Prescription drugs can be expensive, but a new study highlights part of the reason why. It turns out that about $1.8 billion in cancer drugs are thrown out each year in the United States, simply because of inefficient packaging.
The study comes from Peter Bach, director of the Memorial Sloan Kettering Cancer Center’s Center for Health Policy and Outcomes, and colleagues, who published their findings in the March 1st issue of the British Medical Journal. The researchers reviewed the top twenty most-used cancer drugs to see how much is used to treat patients and how much goes to waste.
Most cancer drugs are injectable medications as opposed to a pill. Instead of giving patients a set dose in pill form, the medical staff will administer the appropriate amount of medication from the vial. The problem is, once the required dose of medication is removed from the vial, the rest of the medication usually cannot be re-used. Safety standards limit how and where medical staff can use the leftover drugs on another patient, and it must be within six hours. In practice, this means that leftover medicine will simply be thrown away.
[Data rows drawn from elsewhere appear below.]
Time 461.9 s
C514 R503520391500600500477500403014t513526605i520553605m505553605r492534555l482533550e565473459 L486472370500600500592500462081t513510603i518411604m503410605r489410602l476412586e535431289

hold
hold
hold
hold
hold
In the United States, drug manufacturers will offer their injectable medicine in vials of a certain size. This is usually more than enough to treat a given patient, let alone those that have a small body size and require a much lower dose. There is almost always leftover medicine that has to be disposed of, creating waste. Despite the fact that they only used part of the vial, the hospitals, insurance companies, and patients still have to pay for the full amount of drug. That can mean more profit for the pharmaceutical companies and more cost for the patient.
One example of a popular cancer drug with plenty of waste is Velcade (bortezomib). This particular drug was approved in 2003 to treat Myeloma, which is a blood cancer. Of the 3.5 milligram vial, medical staff will inject 2.2 milligrams into the typical patient, depending on their weight. This means that for the average patient, 1.3 milligrams of the drug will simply go to waste. Once the researchers crunched the numbers, based on the estimated sales of the drug for 2016, they realized that $308.7 million worth of the drug will likely be disposed of throughout the year in the U.S. alone. That money will come from patients who have to pay for the treatments out-of-pocket or insurance companies who might potentially raise their premiums to cover the cost of the drugs.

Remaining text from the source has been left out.